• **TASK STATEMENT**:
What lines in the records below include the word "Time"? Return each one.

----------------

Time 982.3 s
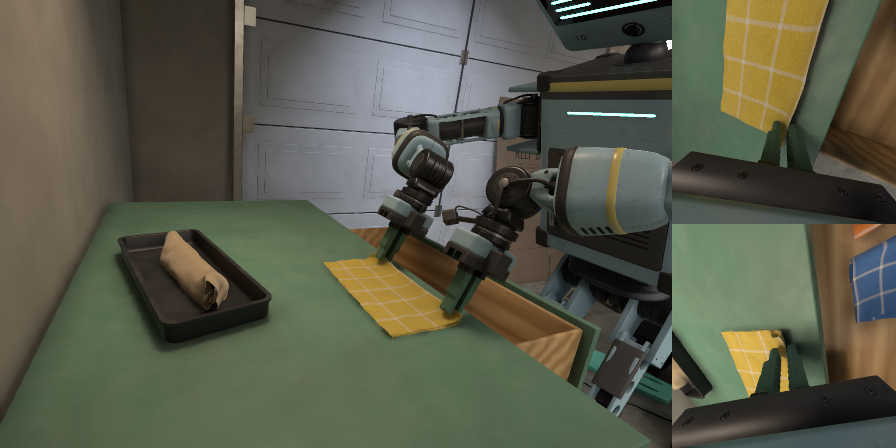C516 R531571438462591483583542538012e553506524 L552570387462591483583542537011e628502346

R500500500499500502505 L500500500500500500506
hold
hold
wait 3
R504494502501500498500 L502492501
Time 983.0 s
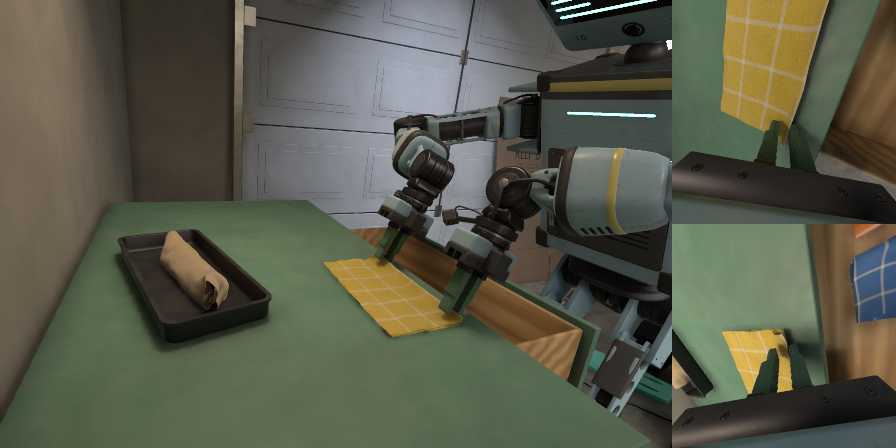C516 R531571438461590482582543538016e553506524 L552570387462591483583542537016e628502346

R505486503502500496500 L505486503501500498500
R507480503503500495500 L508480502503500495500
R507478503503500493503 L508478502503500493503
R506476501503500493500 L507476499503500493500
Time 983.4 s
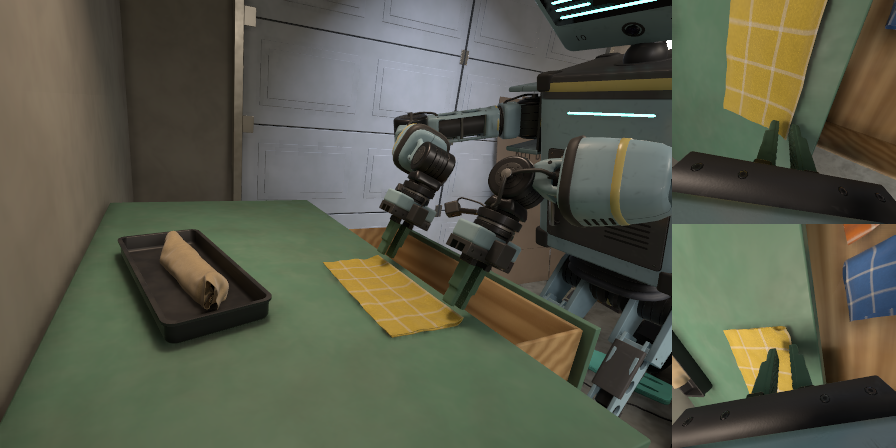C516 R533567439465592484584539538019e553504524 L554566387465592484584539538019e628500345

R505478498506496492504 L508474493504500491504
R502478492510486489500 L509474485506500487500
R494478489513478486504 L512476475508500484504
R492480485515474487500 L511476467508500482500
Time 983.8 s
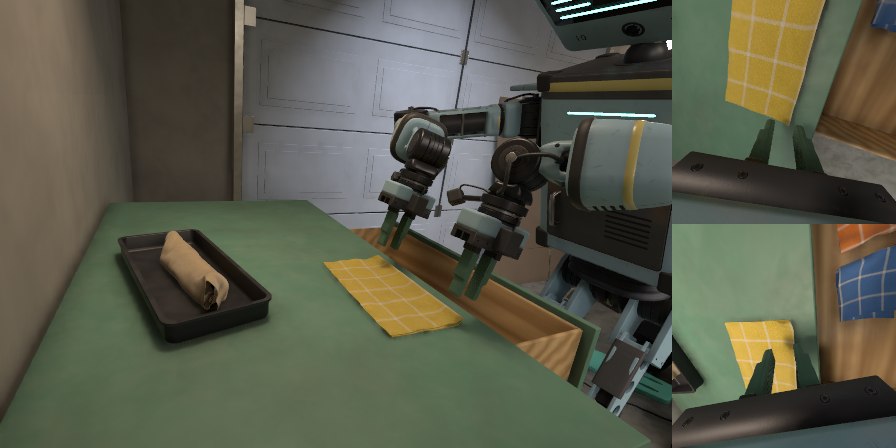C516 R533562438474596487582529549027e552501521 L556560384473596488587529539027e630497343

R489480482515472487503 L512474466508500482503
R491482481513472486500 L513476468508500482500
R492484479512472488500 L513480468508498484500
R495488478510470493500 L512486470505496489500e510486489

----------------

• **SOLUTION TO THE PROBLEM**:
Time 982.3 s
Time 983.0 s
Time 983.4 s
Time 983.8 s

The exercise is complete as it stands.